An LC-Orbitrap-MS Based Non-targeted Metabolomics Approach for Investigation of Honey Adulteration

Importance of the Topic

Honey is widely consumed and vulnerable to adulteration due to its high economic value and health implications. Detecting added sugar syrups in honey is critical to ensure product authenticity and consumer safety.

Objectives and Study Overview

The study aimed to develop a rapid dilute and shoot non-targeted metabolomics workflow using high resolution accurate mass LC Orbitrap MS to screen honey samples. Six market samples were analyzed with both reverse phase and HILIC chromatography to detect native and adulterant markers.

Methodology and Instrumentation

Sample preparation involved simple dilution in water and methanol followed by centrifugation. Analysis was carried out on a Thermo Scientific Vanquish Flex UHPLC system using a C18 reverse phase column and an Accucore amide HILIC column with tailored gradients. Mass spectrometry was performed on an Exploris Orbitrap 240 in full scan data dependent MS2 mode at 240000 resolution. Data processing and non-targeted screening were conducted using Compound Discoverer software with accurate mass, retention time alignment, and spectral library matching.

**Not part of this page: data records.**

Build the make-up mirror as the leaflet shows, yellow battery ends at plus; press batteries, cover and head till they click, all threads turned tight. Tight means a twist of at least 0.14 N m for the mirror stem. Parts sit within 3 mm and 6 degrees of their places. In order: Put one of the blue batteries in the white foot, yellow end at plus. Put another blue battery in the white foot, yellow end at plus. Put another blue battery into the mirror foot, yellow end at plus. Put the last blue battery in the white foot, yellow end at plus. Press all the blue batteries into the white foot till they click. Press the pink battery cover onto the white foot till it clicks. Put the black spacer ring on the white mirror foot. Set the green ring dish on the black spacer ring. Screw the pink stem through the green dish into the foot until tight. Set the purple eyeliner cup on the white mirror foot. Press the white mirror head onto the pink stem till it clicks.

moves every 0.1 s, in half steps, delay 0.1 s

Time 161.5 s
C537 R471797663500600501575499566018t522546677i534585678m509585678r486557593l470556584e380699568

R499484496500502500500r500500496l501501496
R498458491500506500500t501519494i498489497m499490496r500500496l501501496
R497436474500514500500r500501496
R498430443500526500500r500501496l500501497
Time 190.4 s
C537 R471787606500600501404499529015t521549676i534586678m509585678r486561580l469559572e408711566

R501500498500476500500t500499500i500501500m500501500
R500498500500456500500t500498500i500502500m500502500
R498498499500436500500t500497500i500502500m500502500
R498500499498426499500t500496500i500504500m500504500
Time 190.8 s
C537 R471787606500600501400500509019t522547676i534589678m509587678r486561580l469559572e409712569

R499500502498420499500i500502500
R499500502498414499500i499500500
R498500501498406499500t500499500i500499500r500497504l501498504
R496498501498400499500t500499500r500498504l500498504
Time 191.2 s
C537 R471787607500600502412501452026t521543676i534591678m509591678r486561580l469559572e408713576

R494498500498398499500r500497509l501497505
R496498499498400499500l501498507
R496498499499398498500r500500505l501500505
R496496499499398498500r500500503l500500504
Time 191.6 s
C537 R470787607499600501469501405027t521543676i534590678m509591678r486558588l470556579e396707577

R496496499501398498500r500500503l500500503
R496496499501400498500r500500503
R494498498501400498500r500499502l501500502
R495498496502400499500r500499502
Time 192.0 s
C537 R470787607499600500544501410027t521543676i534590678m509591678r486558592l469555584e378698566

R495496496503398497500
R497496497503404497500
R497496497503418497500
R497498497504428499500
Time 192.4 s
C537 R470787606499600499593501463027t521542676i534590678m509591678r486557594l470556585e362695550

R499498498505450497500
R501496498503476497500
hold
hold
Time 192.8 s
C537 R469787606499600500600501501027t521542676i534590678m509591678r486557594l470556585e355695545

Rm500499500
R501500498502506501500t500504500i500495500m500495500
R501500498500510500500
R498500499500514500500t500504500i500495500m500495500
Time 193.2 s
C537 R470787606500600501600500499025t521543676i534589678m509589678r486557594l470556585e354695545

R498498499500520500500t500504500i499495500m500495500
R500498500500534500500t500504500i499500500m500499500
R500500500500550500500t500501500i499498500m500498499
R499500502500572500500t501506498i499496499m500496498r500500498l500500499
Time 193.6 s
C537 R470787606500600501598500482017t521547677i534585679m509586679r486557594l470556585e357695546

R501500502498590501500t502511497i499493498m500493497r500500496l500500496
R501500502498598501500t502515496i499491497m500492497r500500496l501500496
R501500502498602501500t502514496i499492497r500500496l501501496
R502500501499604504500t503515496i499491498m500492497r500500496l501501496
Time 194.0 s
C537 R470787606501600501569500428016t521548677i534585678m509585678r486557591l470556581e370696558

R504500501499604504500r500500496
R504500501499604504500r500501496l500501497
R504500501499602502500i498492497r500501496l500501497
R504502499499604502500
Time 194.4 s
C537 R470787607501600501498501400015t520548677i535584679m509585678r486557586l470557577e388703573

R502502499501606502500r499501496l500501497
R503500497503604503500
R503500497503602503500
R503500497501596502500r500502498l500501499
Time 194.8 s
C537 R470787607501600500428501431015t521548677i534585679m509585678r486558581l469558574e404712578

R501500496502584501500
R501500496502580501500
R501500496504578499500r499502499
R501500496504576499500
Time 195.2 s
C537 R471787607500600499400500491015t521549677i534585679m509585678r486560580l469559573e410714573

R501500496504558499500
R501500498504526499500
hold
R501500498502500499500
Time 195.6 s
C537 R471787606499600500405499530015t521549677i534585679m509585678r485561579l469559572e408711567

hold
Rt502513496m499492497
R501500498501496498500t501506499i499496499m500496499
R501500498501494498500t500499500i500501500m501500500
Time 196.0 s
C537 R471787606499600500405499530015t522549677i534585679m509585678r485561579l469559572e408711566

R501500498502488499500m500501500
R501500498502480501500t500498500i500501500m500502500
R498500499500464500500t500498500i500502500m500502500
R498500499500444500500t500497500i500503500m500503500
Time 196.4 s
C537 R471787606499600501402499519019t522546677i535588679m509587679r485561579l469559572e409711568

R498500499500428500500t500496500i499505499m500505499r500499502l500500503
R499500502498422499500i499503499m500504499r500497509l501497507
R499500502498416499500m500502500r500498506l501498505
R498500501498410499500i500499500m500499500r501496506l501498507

Key Results and Discussion

• Detected over 200 metabolites in honey with mass accuracy below 5 ppm
• HILIC method identified 97 polar compounds including oligosaccharides and polysaccharides
• Reverse phase method detected 75 compounds in positive mode and 46 in negative mode, covering amino acids and polyphenols
• Negative polarity enhanced naringenin signal by fourfold; varying resolution between 60000 and 240000 had minimal impact on sensitivity
• PCA clearly separated four samples with elevated DP6 and DP16 sugar markers as adulterated
• High resolution acquisition delivered over 15 scans per chromatographic peak, supporting reliable quantitation

Benefits and Practical Applications

This fit-for-purpose workflow combines two chromatographic modes to achieve broad metabolite coverage in honey. The dilute and shoot approach reduces sample prep time and increases throughput. High resolution accurate mass data and non-targeted screening enable retrospective data mining and robust statistical differentiation between genuine and adulterated samples.

Future Trends and Applications

• Incorporation of additional separation techniques such as ion mobility to expand metabolite coverage
• Development of machine learning models for automated adulteration detection and classification
• Retrospective mining of existing data for emerging adulterants
• Adaptation of workflows to portable high resolution MS for on-site testing
• Standardization of non-targeted metabolomics methods for regulatory quality control in food authenticity

Conclusion

The non-targeted LC-Orbitrap MS strategy offers comprehensive detection of honey metabolites and adulterants with high confidence. Combining reverse phase and HILIC analysis delivers over 200 analytes, while high resolution data enables clear compound identification and statistical discrimination. This approach strengthens honey authentication protocols and supports regulatory compliance.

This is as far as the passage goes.